Soft deadlock with IORING_SETUP_IOPOLL and IORING_SETUP_ATTACH_WQ #367

lano1106 · 2021-06-19T15:28:37Z

I have 2 userspace threads each using their own private io_uring instance. Those 2 io_uring instances are sharing a single sqpoll thread.

I added an optimization to my io_uring_enter() calls for waiting for completions by setting min_complete to 1 + number of IORING_OP_PROVIDE_BUFFERS submitted based on the observation that IORING_OP_PROVIDE_BUFFERS execution is certain and immediate. Therefore, it was useless to stop waiting for their completion.

Since this change, I have started to experience the following. The change seems to work nicely. My userspace threads cpu usage has significantly decreased as a result.

However, after some time (roughly once ever 30 minutes), everything stops. sqpoll goes to sleep, my 2 userspace threads are waiting for completion inside io_uring_enter().

What unblocks this is the specified 30 seconds timeout. Once the wait times out, my threads see that no new data came in in the last 30 seconds, therefore, they declare the connections dead and initiate reconnections ( #363 ). Once all the threads wake up, pending reads completion comes in and shows that the connections weren't really dead... I just ended up in some weird deadlock situation.

I don't know exactly what is happening. I'm just going to use this issue to document my debugging.

sq_thread_idle is set to 5.
(An obvious potential experiment is to increase that value)

QD is 256
1 thread has 53 fds so its max theorical min_complete value would be 54
the other has 3 fds so its max theorical min_complete value would be 4

but even if it goes to sleep, new completion should wake up sqpoll, no?
the only other scenario that I can think of is if the CQ ring ended being full. That would be the deadlock cause but with my number of fds where each can only have 1 pending read + 1 PROVIDE_BUFFERS sqe, I have a hard time seeing how this could happen...

So this is the current situation, I'll update this as I discover new stuff during my investigation...

lano1106 · 2021-06-19T15:37:33Z

actually, 1 provide_buffer sqe per fd is inaccurate. It could be more. Read buffers are stored into an openssl custom BIO object and they can be batch released.

The power of documenting problems is so potent to put in your face invalid assumptions...

I'll keep you updated

lano1106 · 2021-06-19T17:35:37Z

I have some new info...

The service that I am connecting to has 2 platforms. Beta and Prod. I always connect to beta because I did find out that it was providing a multi-msec latency edge over prod... The downside is that sometimes the service is buggy as they are testing the next release on it.

I just flipped the service I connect to from beta to prod and I didn't experience the deadlock issue for the last 2-3 hours. This doesn't automatically mean that my issue comes from the service and the client-side is flawless. Until proven otherwise, I think that the client-side has an issue that gets triggered by a different sequence of events found on beta.

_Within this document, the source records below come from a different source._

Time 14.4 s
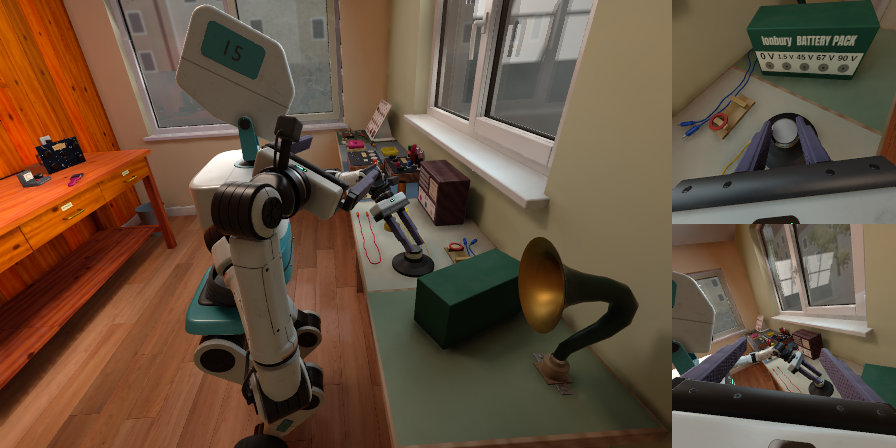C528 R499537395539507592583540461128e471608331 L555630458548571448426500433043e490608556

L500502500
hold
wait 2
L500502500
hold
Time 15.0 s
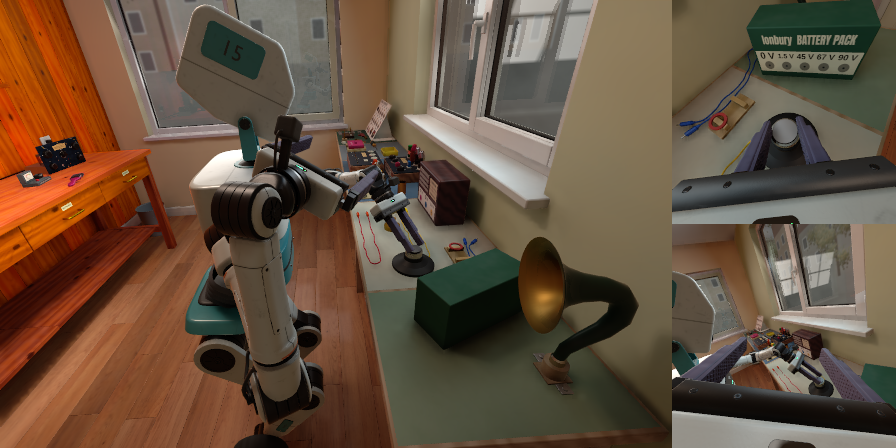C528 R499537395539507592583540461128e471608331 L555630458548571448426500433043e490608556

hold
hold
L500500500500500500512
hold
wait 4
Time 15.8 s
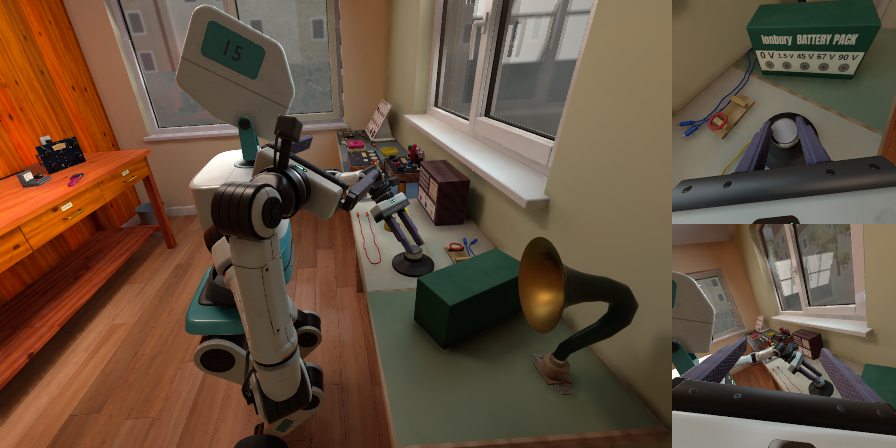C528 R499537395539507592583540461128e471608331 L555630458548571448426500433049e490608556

The 3 fds io_uring instance is always connected to prod anyway. If a full CQ leads to a deadlock, that would mean 1 full CQ could stall all the other attached io_uring instances...

I am going to validate this by looking at the code...

lano1106 · 2021-06-20T03:53:20Z

I think that I have found the problem and I am about to have a solution for it but in the meantime, here are few observations that I have made during my investigation.

in io_sq_thread():

			mutex_unlock(&sqd->lock);
			if (signal_pending(current)) {
				struct ksignal ksig;

				did_sig = get_signal(&ksig);
			}
			cond_resched();
			mutex_lock(&sqd->lock);
			io_run_task_work();

The first thing that get_signal() does is calling task_work_run() so if all the validations that io_run_task_work() does are important, they get bypassed. Also, I was wondering in which context io_run_task_work() could be called where the current task state is not TASK_RUNNING...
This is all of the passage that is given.